Grace Slick plays – and paints – Monterey Pop

Grace Slick plays – and paints – Monterey Pop

Grace Slick is one of the few rock artists who declared that they wouldn’t perform on stage past age 30—and stuck to it.

(Mick Jagger, famously, was another.)

She split from the Jefferson Starship soon after reaching that landmark age, returning only a couple of times for fundraising concerts and short tours. One show is here on Qello, titled The Definitive Concert, recorded in 1983, when Grace was – yikes! – almost 45.

After a final, final show in 1989, Slick retired to Malibu, where she got involved in animal causes and took up painting.

Nowadays, when she tours, it’s to appear at traveling exhibits of her artwork.

A few years ago, she invited me to a showing at a hotel in downtown San Francisco. When I got to the table where she was receiving guests, she told me she had something for me. It turned out to be a new painting, called “Monterey,” a colorful rendering of the watershed pop festival of 1967. She painted the California fairgrounds, with a backdrop of concession stands, including one featuring Rolling Stone and Creem magazines. Up front was a coterie of artists: Jimi Hendrix, Jerry Garcia, David Crosby, Mama Cass, Otis Redding, Pete Townshend, Roger Daltrey, Keith Moon, Neil Young, various members of the Airplane, Ravi Shankar, Ghandi, and a special guest: a white rabbit.
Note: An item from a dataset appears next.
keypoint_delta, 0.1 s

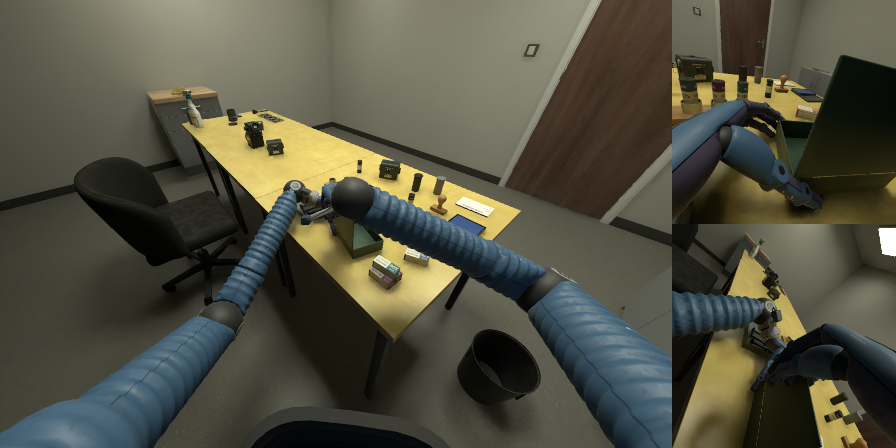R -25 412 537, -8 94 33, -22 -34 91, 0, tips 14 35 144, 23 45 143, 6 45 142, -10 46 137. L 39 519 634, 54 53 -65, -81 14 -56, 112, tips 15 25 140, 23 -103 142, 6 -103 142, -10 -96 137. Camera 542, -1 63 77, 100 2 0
She pointed to a figure standing behind Jimi and Brian Jones, in the lower right corner. “That’s you,” she said. “No, it’s not,” I replied. It was a bespectacled young man in a blue shirt. I wear glasses as well as the occasional blue shirt. But this guy had a curtain of black hair more befitting…well, Grace Slick. “I never had long hair like that,” I said. “Yes, you did,” said Grace. “I remember.”

Actually, I didn’t, but, having just been presented with a lovely gift, I was not about to continue to argue, or to ask her who she thought, between the two of us, had more acid trips. (I had one, and it was more a stumble than a trip.) As for the fact that I wasn’t there, and that Rolling Stone wouldn’t publish its first issue until later that year, she shrugged an artistic licensing kind of a shrug. “You should have been there,” she said, and she was right about that.

Here’s a photo of the painting. Good luck finding me. Besides the illustration, Slick offered a few words, many years and insights after the fact:

“Throughout history there have been delightful little blobs of collective hope,” she wrote. “For a couple of years in the late Sixties, no matter what was going on in the world, our generation happily assumed that with love and education we could change outdated social systems. One huge thing that we missed: Ninety percent of the population is genetically imbued with sub-mediocre reasoning skills. No matter how much you hug them or read to them, there’s no correcting stupid.”